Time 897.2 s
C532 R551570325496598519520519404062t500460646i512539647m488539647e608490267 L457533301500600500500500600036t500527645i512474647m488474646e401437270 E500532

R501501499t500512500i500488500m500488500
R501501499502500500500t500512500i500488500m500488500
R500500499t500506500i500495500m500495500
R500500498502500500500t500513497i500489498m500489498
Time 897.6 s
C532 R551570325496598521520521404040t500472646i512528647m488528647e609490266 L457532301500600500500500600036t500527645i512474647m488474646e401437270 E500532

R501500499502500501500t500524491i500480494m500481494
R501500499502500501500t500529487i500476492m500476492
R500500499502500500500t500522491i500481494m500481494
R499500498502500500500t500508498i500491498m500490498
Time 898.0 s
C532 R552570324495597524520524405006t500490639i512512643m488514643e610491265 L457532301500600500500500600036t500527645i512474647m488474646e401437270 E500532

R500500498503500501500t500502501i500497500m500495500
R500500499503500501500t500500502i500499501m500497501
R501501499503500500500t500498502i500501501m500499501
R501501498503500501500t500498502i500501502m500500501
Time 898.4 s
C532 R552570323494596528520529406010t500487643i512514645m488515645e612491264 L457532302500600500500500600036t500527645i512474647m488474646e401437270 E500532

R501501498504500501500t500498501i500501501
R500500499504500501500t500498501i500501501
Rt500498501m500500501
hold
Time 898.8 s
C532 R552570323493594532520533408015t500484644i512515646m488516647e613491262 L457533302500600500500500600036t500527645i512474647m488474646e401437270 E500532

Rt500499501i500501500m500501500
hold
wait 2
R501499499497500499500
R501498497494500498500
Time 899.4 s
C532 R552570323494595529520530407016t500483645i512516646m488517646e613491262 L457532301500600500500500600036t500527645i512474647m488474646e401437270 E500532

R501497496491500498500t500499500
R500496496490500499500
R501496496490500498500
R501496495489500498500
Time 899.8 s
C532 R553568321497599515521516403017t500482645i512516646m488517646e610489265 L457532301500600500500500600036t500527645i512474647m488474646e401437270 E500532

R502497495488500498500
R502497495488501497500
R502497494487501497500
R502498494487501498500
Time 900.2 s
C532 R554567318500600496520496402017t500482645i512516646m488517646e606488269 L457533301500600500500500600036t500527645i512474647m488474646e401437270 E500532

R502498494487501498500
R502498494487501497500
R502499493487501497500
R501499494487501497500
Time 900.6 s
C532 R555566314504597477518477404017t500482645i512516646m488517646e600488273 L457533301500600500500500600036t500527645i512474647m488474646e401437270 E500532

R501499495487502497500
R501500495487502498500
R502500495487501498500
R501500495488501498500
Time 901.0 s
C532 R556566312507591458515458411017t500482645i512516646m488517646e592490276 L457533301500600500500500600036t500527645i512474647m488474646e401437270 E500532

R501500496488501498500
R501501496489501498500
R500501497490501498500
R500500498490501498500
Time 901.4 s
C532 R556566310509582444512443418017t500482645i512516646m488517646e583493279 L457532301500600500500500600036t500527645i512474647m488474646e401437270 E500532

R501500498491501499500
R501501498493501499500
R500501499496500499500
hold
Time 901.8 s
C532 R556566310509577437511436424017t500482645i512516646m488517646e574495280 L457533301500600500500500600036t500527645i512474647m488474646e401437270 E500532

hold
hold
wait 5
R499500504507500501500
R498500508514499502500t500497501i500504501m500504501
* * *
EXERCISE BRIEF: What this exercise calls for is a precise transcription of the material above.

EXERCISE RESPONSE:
Time 897.2 s
C532 R551570325496598519520519404062t500460646i512539647m488539647e608490267 L457533301500600500500500600036t500527645i512474647m488474646e401437270 E500532

R501501499t500512500i500488500m500488500
R501501499502500500500t500512500i500488500m500488500
R500500499t500506500i500495500m500495500
R500500498502500500500t500513497i500489498m500489498
Time 897.6 s
C532 R551570325496598521520521404040t500472646i512528647m488528647e609490266 L457532301500600500500500600036t500527645i512474647m488474646e401437270 E500532

R501500499502500501500t500524491i500480494m500481494
R501500499502500501500t500529487i500476492m500476492
R500500499502500500500t500522491i500481494m500481494
R499500498502500500500t500508498i500491498m500490498
Time 898.0 s
C532 R552570324495597524520524405006t500490639i512512643m488514643e610491265 L457532301500600500500500600036t500527645i512474647m488474646e401437270 E500532

R500500498503500501500t500502501i500497500m500495500
R500500499503500501500t500500502i500499501m500497501
R501501499503500500500t500498502i500501501m500499501
R501501498503500501500t500498502i500501502m500500501
Time 898.4 s
C532 R552570323494596528520529406010t500487643i512514645m488515645e612491264 L457532302500600500500500600036t500527645i512474647m488474646e401437270 E500532

R501501498504500501500t500498501i500501501
R500500499504500501500t500498501i500501501
Rt500498501m500500501
hold
Time 898.8 s
C532 R552570323493594532520533408015t500484644i512515646m488516647e613491262 L457533302500600500500500600036t500527645i512474647m488474646e401437270 E500532

Rt500499501i500501500m500501500
hold
wait 2
R501499499497500499500
R501498497494500498500
Time 899.4 s
C532 R552570323494595529520530407016t500483645i512516646m488517646e613491262 L457532301500600500500500600036t500527645i512474647m488474646e401437270 E500532

R501497496491500498500t500499500
R500496496490500499500
R501496496490500498500
R501496495489500498500
Time 899.8 s
C532 R553568321497599515521516403017t500482645i512516646m488517646e610489265 L457532301500600500500500600036t500527645i512474647m488474646e401437270 E500532

R502497495488500498500
R502497495488501497500
R502497494487501497500
R502498494487501498500
Time 900.2 s
C532 R554567318500600496520496402017t500482645i512516646m488517646e606488269 L457533301500600500500500600036t500527645i512474647m488474646e401437270 E500532

R502498494487501498500
R502498494487501497500
R502499493487501497500
R501499494487501497500
Time 900.6 s
C532 R555566314504597477518477404017t500482645i512516646m488517646e600488273 L457533301500600500500500600036t500527645i512474647m488474646e401437270 E500532

R501499495487502497500
R501500495487502498500
R502500495487501498500
R501500495488501498500
Time 901.0 s
C532 R556566312507591458515458411017t500482645i512516646m488517646e592490276 L457533301500600500500500600036t500527645i512474647m488474646e401437270 E500532

R501500496488501498500
R501501496489501498500
R500501497490501498500
R500500498490501498500
Time 901.4 s
C532 R556566310509582444512443418017t500482645i512516646m488517646e583493279 L457532301500600500500500600036t500527645i512474647m488474646e401437270 E500532

R501500498491501499500
R501501498493501499500
R500501499496500499500
hold
Time 901.8 s
C532 R556566310509577437511436424017t500482645i512516646m488517646e574495280 L457533301500600500500500600036t500527645i512474647m488474646e401437270 E500532

hold
hold
wait 5
R499500504507500501500
R498500508514499502500t500497501i500504501m500504501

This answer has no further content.